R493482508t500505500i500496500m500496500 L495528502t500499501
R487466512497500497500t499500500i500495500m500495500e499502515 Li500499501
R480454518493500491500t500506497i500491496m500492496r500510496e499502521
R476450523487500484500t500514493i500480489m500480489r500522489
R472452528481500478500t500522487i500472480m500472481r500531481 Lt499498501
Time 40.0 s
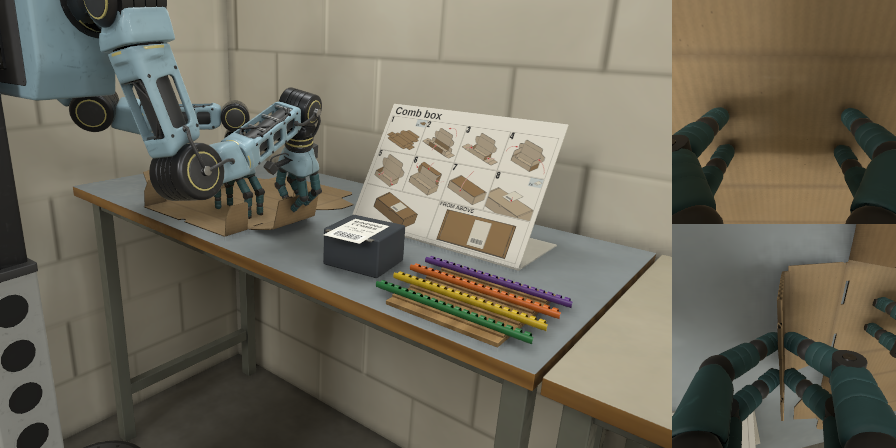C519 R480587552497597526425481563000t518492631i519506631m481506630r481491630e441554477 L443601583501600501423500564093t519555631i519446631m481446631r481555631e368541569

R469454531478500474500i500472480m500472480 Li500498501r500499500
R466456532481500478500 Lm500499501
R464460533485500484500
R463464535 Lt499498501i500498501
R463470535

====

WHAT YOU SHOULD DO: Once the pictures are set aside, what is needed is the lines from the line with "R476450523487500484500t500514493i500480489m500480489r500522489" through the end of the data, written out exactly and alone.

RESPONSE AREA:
R476450523487500484500t500514493i500480489m500480489r500522489
R472452528481500478500t500522487i500472480m500472481r500531481 Lt499498501
Time 40.0 s
C519 R480587552497597526425481563000t518492631i519506631m481506630r481491630e441554477 L443601583501600501423500564093t519555631i519446631m481446631r481555631e368541569

R469454531478500474500i500472480m500472480 Li500498501r500499500
R466456532481500478500 Lm500499501
R464460533485500484500
R463464535 Lt499498501i500498501
R463470535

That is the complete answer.